After coming up empty on the dividend front yesterday, today’s $0.45 payment from Quest Diagnostics got me back on track.

It boosted by October dividend income to $19.61 and brought my 2017 haul to $253.62.

Here’s a closer look at the company for those of you looking for what I believe is a solid choice for a dividend payer in the healthcare sector.

Quest Diagnostics

Quest Diagnostics (DGX) provides diagnostic testing, information and services that help patients and physicians make better healthcare decisions.

Seems pretty straightforward, right?

It’s been in the news most recently for announcing the acquisition of the Cleveland HeartLab. The move forms a strategic collaboration with the Cleveland Clinic – a hospital I, having lived in Ohio my entire life, have a hell of a lot of respect for. I’ve never had to visit the place, thankfully, but you don’t have to search very hard to find all sorts of stories about the kind of work being done at the world-class facility.

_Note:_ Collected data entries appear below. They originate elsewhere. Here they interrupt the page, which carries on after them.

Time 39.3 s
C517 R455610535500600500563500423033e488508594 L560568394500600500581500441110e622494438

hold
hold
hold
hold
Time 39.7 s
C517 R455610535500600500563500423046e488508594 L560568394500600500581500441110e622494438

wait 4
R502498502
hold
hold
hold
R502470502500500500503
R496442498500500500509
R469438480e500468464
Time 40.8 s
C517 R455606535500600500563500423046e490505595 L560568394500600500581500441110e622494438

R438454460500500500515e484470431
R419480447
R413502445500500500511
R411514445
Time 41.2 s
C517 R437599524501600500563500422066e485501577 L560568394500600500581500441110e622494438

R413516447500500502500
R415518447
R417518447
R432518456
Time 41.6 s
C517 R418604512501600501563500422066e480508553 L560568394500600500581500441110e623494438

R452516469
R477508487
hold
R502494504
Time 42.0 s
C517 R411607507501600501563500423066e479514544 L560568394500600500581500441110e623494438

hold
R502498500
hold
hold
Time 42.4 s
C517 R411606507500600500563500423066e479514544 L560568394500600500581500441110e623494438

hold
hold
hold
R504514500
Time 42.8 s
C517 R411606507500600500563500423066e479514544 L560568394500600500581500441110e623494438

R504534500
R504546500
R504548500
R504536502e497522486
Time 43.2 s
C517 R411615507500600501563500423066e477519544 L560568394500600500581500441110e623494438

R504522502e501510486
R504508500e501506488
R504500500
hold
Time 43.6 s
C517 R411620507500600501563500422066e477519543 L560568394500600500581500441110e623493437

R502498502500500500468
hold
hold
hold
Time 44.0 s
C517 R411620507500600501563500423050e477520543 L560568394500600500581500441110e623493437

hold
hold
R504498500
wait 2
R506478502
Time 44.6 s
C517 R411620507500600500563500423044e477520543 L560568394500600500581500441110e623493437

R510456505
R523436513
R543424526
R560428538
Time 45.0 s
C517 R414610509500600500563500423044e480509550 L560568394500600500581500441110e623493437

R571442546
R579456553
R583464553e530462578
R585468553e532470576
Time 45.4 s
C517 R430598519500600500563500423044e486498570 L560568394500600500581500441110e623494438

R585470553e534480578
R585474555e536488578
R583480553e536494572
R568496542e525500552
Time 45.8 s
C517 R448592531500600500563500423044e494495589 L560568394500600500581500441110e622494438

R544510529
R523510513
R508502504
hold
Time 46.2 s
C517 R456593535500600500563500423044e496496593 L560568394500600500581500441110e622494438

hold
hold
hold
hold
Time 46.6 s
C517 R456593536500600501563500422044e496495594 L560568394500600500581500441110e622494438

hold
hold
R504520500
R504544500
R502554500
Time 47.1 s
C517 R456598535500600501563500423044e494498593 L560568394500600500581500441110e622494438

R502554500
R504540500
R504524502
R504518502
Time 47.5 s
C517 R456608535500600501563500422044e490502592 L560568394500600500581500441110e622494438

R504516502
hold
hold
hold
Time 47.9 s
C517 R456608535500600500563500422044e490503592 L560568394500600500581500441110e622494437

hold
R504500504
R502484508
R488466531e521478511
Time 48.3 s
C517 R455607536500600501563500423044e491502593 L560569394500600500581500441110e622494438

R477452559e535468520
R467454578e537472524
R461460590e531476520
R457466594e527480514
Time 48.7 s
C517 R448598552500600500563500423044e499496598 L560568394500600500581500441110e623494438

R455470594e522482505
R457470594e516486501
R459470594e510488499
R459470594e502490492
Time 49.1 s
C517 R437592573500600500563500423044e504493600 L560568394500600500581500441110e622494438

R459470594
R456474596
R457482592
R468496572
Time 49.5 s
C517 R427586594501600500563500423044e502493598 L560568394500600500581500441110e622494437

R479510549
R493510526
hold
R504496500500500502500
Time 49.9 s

I think the collaboration will mean nothing but good things for Quest and its stock.

My one share has dipped $3.87 (4.03%) since I purchased it back in February, but, thanks in large part to the announcement I just talked about, I think it’ll move in the other direction sooner than later.

It might be a good time to buy a few shares if you haven’t already. Its P/E ratio is sitting at 18.58 and Quest Diagnostics is trading closer to its 52-week low ($79.12) than its 52-week high ($112.96).

Cash isn’t a problem as the company has a profit margin of 9.93%, a manageable debt/capital ratio of 43.89% and earnings per share of $4.96.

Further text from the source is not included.